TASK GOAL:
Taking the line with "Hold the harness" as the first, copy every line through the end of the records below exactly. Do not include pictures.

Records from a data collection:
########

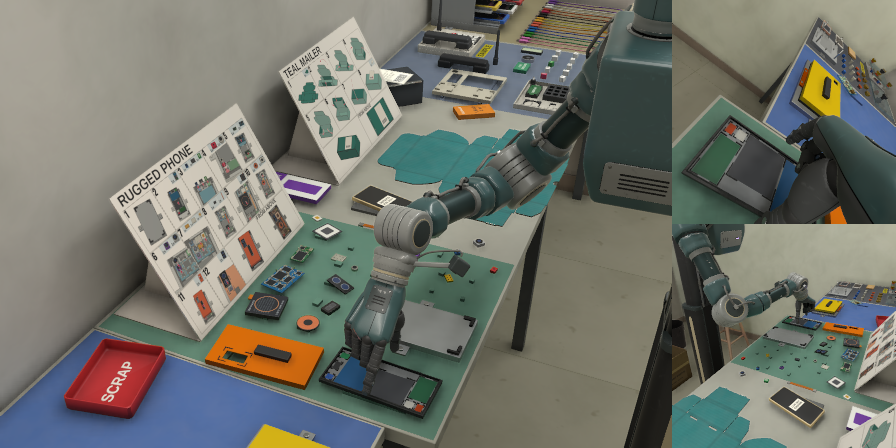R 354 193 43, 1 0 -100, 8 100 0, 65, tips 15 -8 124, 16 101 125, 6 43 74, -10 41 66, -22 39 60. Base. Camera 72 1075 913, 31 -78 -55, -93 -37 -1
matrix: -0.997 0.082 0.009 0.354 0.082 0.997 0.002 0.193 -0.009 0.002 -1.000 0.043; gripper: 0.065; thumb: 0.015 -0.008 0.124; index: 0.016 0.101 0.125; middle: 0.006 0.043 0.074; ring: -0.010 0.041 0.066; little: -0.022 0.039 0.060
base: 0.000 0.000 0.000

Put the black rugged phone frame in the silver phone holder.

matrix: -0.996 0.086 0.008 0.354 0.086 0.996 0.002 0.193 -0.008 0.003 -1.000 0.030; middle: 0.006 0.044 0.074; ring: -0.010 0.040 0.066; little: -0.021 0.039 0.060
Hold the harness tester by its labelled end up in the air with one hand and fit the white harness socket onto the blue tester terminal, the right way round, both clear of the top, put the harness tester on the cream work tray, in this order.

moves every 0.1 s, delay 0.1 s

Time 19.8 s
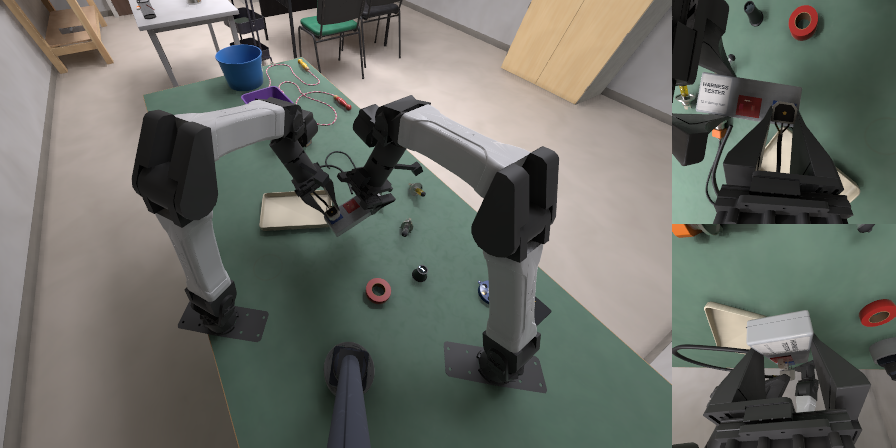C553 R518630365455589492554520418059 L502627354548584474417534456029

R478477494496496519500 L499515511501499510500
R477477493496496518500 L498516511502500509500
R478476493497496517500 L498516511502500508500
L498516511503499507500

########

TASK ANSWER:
Hold the harness tester by its labelled end up in the air with one hand and fit the white harness socket onto the blue tester terminal, the right way round, both clear of the top, put the harness tester on the cream work tray, in this order.

moves every 0.1 s, delay 0.1 s

Time 19.8 s
C553 R518630365455589492554520418059 L502627354548584474417534456029

R478477494496496519500 L499515511501499510500
R477477493496496518500 L498516511502500509500
R478476493497496517500 L498516511502500508500
L498516511503499507500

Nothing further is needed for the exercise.